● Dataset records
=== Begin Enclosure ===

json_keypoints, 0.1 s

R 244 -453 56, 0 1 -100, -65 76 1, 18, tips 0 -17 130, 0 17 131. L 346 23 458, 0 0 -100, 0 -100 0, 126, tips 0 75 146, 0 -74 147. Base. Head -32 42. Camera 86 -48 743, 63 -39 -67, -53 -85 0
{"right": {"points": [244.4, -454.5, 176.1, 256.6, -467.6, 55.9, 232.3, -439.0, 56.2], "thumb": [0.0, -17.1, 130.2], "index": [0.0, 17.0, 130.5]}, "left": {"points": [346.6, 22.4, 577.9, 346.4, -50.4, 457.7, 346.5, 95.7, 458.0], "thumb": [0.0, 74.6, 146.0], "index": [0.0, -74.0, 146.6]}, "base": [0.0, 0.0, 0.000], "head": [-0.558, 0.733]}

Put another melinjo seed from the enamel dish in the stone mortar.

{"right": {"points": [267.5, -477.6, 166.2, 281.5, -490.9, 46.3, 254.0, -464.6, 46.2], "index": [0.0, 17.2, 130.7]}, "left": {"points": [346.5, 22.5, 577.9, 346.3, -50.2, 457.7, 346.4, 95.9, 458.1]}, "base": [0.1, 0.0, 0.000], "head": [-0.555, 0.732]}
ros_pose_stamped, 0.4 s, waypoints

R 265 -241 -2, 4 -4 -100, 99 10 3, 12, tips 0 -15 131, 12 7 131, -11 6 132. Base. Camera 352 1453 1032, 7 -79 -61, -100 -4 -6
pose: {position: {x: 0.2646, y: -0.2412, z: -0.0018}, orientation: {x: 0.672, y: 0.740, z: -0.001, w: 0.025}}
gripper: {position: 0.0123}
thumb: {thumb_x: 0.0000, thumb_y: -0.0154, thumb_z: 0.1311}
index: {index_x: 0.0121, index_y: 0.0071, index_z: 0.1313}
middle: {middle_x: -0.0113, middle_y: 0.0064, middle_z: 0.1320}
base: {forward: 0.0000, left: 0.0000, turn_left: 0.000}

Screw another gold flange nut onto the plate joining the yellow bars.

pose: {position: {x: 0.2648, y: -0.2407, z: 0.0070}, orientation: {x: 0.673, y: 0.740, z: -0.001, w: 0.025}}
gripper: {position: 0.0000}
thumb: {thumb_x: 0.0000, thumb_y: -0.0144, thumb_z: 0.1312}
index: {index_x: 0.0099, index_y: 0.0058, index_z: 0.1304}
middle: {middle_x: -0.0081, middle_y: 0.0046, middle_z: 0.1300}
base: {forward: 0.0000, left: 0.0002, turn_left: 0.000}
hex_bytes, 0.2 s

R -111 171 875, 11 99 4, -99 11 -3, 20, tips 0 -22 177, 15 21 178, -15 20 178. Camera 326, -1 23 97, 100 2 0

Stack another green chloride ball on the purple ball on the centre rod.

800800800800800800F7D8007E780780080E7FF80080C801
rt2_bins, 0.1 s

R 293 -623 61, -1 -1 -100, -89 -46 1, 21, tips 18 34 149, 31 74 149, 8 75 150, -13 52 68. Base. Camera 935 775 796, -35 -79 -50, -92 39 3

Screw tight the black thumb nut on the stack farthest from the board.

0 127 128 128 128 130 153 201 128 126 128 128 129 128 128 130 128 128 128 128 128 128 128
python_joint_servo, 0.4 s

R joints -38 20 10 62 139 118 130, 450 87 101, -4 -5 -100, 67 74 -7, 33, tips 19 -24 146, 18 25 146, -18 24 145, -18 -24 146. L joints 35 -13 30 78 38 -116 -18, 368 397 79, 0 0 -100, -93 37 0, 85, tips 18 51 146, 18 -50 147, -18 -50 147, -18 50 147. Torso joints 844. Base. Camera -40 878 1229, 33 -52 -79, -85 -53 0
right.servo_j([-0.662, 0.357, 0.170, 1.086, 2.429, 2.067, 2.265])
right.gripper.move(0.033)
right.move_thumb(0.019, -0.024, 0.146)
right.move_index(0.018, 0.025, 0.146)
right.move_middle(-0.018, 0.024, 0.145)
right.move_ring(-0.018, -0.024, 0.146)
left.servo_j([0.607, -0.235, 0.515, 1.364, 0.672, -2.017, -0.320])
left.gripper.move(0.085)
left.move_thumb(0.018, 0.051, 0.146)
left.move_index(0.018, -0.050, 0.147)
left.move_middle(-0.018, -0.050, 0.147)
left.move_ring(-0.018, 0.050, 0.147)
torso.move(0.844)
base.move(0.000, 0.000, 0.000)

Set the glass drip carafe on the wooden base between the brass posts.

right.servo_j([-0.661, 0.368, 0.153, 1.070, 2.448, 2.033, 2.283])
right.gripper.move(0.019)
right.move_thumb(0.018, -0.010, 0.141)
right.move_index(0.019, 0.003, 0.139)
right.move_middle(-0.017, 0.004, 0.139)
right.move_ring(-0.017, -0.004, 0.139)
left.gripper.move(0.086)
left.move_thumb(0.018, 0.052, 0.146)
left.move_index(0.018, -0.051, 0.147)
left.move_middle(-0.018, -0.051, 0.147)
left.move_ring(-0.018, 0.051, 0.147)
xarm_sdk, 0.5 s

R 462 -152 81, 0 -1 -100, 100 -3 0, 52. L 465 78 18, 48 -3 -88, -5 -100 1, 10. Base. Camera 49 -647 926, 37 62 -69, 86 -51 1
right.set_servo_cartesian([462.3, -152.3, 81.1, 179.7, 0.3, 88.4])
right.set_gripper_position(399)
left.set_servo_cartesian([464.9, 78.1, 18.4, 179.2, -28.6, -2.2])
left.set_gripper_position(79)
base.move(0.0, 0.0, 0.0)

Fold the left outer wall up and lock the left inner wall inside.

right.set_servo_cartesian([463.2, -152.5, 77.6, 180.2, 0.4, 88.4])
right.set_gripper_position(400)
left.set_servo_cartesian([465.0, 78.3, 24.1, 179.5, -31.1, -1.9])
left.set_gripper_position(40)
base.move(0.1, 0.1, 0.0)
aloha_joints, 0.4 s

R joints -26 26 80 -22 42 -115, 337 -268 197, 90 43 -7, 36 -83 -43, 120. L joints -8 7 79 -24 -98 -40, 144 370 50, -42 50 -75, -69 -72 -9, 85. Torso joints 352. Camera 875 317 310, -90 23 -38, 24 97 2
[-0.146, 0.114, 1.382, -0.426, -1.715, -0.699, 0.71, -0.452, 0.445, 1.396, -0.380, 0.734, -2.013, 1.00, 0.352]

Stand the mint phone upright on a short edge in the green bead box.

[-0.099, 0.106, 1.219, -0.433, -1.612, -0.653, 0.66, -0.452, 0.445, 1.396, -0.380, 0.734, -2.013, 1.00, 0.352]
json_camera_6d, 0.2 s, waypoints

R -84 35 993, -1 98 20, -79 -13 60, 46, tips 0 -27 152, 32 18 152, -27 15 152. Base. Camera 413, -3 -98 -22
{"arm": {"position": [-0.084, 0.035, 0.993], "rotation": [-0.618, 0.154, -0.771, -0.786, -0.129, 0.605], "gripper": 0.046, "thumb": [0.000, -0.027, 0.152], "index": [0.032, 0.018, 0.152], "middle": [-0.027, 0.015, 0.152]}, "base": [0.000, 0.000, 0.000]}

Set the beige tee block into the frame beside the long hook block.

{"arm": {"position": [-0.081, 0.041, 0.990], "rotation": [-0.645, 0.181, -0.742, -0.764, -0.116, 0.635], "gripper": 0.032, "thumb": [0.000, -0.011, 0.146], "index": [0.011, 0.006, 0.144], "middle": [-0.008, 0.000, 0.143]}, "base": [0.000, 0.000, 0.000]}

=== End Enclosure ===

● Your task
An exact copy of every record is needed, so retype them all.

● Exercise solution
json_keypoints, 0.1 s

R 244 -453 56, 0 1 -100, -65 76 1, 18, tips 0 -17 130, 0 17 131. L 346 23 458, 0 0 -100, 0 -100 0, 126, tips 0 75 146, 0 -74 147. Base. Head -32 42. Camera 86 -48 743, 63 -39 -67, -53 -85 0
{"right": {"points": [244.4, -454.5, 176.1, 256.6, -467.6, 55.9, 232.3, -439.0, 56.2], "thumb": [0.0, -17.1, 130.2], "index": [0.0, 17.0, 130.5]}, "left": {"points": [346.6, 22.4, 577.9, 346.4, -50.4, 457.7, 346.5, 95.7, 458.0], "thumb": [0.0, 74.6, 146.0], "index": [0.0, -74.0, 146.6]}, "base": [0.0, 0.0, 0.000], "head": [-0.558, 0.733]}

Put another melinjo seed from the enamel dish in the stone mortar.

{"right": {"points": [267.5, -477.6, 166.2, 281.5, -490.9, 46.3, 254.0, -464.6, 46.2], "index": [0.0, 17.2, 130.7]}, "left": {"points": [346.5, 22.5, 577.9, 346.3, -50.2, 457.7, 346.4, 95.9, 458.1]}, "base": [0.1, 0.0, 0.000], "head": [-0.555, 0.732]}
ros_pose_stamped, 0.4 s, waypoints

R 265 -241 -2, 4 -4 -100, 99 10 3, 12, tips 0 -15 131, 12 7 131, -11 6 132. Base. Camera 352 1453 1032, 7 -79 -61, -100 -4 -6
pose: {position: {x: 0.2646, y: -0.2412, z: -0.0018}, orientation: {x: 0.672, y: 0.740, z: -0.001, w: 0.025}}
gripper: {position: 0.0123}
thumb: {thumb_x: 0.0000, thumb_y: -0.0154, thumb_z: 0.1311}
index: {index_x: 0.0121, index_y: 0.0071, index_z: 0.1313}
middle: {middle_x: -0.0113, middle_y: 0.0064, middle_z: 0.1320}
base: {forward: 0.0000, left: 0.0000, turn_left: 0.000}

Screw another gold flange nut onto the plate joining the yellow bars.

pose: {position: {x: 0.2648, y: -0.2407, z: 0.0070}, orientation: {x: 0.673, y: 0.740, z: -0.001, w: 0.025}}
gripper: {position: 0.0000}
thumb: {thumb_x: 0.0000, thumb_y: -0.0144, thumb_z: 0.1312}
index: {index_x: 0.0099, index_y: 0.0058, index_z: 0.1304}
middle: {middle_x: -0.0081, middle_y: 0.0046, middle_z: 0.1300}
base: {forward: 0.0000, left: 0.0002, turn_left: 0.000}
hex_bytes, 0.2 s

R -111 171 875, 11 99 4, -99 11 -3, 20, tips 0 -22 177, 15 21 178, -15 20 178. Camera 326, -1 23 97, 100 2 0

Stack another green chloride ball on the purple ball on the centre rod.

800800800800800800F7D8007E780780080E7FF80080C801
rt2_bins, 0.1 s

R 293 -623 61, -1 -1 -100, -89 -46 1, 21, tips 18 34 149, 31 74 149, 8 75 150, -13 52 68. Base. Camera 935 775 796, -35 -79 -50, -92 39 3

Screw tight the black thumb nut on the stack farthest from the board.

0 127 128 128 128 130 153 201 128 126 128 128 129 128 128 130 128 128 128 128 128 128 128
python_joint_servo, 0.4 s

R joints -38 20 10 62 139 118 130, 450 87 101, -4 -5 -100, 67 74 -7, 33, tips 19 -24 146, 18 25 146, -18 24 145, -18 -24 146. L joints 35 -13 30 78 38 -116 -18, 368 397 79, 0 0 -100, -93 37 0, 85, tips 18 51 146, 18 -50 147, -18 -50 147, -18 50 147. Torso joints 844. Base. Camera -40 878 1229, 33 -52 -79, -85 -53 0
right.servo_j([-0.662, 0.357, 0.170, 1.086, 2.429, 2.067, 2.265])
right.gripper.move(0.033)
right.move_thumb(0.019, -0.024, 0.146)
right.move_index(0.018, 0.025, 0.146)
right.move_middle(-0.018, 0.024, 0.145)
right.move_ring(-0.018, -0.024, 0.146)
left.servo_j([0.607, -0.235, 0.515, 1.364, 0.672, -2.017, -0.320])
left.gripper.move(0.085)
left.move_thumb(0.018, 0.051, 0.146)
left.move_index(0.018, -0.050, 0.147)
left.move_middle(-0.018, -0.050, 0.147)
left.move_ring(-0.018, 0.050, 0.147)
torso.move(0.844)
base.move(0.000, 0.000, 0.000)

Set the glass drip carafe on the wooden base between the brass posts.

right.servo_j([-0.661, 0.368, 0.153, 1.070, 2.448, 2.033, 2.283])
right.gripper.move(0.019)
right.move_thumb(0.018, -0.010, 0.141)
right.move_index(0.019, 0.003, 0.139)
right.move_middle(-0.017, 0.004, 0.139)
right.move_ring(-0.017, -0.004, 0.139)
left.gripper.move(0.086)
left.move_thumb(0.018, 0.052, 0.146)
left.move_index(0.018, -0.051, 0.147)
left.move_middle(-0.018, -0.051, 0.147)
left.move_ring(-0.018, 0.051, 0.147)
xarm_sdk, 0.5 s

R 462 -152 81, 0 -1 -100, 100 -3 0, 52. L 465 78 18, 48 -3 -88, -5 -100 1, 10. Base. Camera 49 -647 926, 37 62 -69, 86 -51 1
right.set_servo_cartesian([462.3, -152.3, 81.1, 179.7, 0.3, 88.4])
right.set_gripper_position(399)
left.set_servo_cartesian([464.9, 78.1, 18.4, 179.2, -28.6, -2.2])
left.set_gripper_position(79)
base.move(0.0, 0.0, 0.0)

Fold the left outer wall up and lock the left inner wall inside.

right.set_servo_cartesian([463.2, -152.5, 77.6, 180.2, 0.4, 88.4])
right.set_gripper_position(400)
left.set_servo_cartesian([465.0, 78.3, 24.1, 179.5, -31.1, -1.9])
left.set_gripper_position(40)
base.move(0.1, 0.1, 0.0)
aloha_joints, 0.4 s

R joints -26 26 80 -22 42 -115, 337 -268 197, 90 43 -7, 36 -83 -43, 120. L joints -8 7 79 -24 -98 -40, 144 370 50, -42 50 -75, -69 -72 -9, 85. Torso joints 352. Camera 875 317 310, -90 23 -38, 24 97 2
[-0.146, 0.114, 1.382, -0.426, -1.715, -0.699, 0.71, -0.452, 0.445, 1.396, -0.380, 0.734, -2.013, 1.00, 0.352]

Stand the mint phone upright on a short edge in the green bead box.

[-0.099, 0.106, 1.219, -0.433, -1.612, -0.653, 0.66, -0.452, 0.445, 1.396, -0.380, 0.734, -2.013, 1.00, 0.352]
json_camera_6d, 0.2 s, waypoints

R -84 35 993, -1 98 20, -79 -13 60, 46, tips 0 -27 152, 32 18 152, -27 15 152. Base. Camera 413, -3 -98 -22
{"arm": {"position": [-0.084, 0.035, 0.993], "rotation": [-0.618, 0.154, -0.771, -0.786, -0.129, 0.605], "gripper": 0.046, "thumb": [0.000, -0.027, 0.152], "index": [0.032, 0.018, 0.152], "middle": [-0.027, 0.015, 0.152]}, "base": [0.000, 0.000, 0.000]}

Set the beige tee block into the frame beside the long hook block.

{"arm": {"position": [-0.081, 0.041, 0.990], "rotation": [-0.645, 0.181, -0.742, -0.764, -0.116, 0.635], "gripper": 0.032, "thumb": [0.000, -0.011, 0.146], "index": [0.011, 0.006, 0.144], "middle": [-0.008, 0.000, 0.143]}, "base": [0.000, 0.000, 0.000]}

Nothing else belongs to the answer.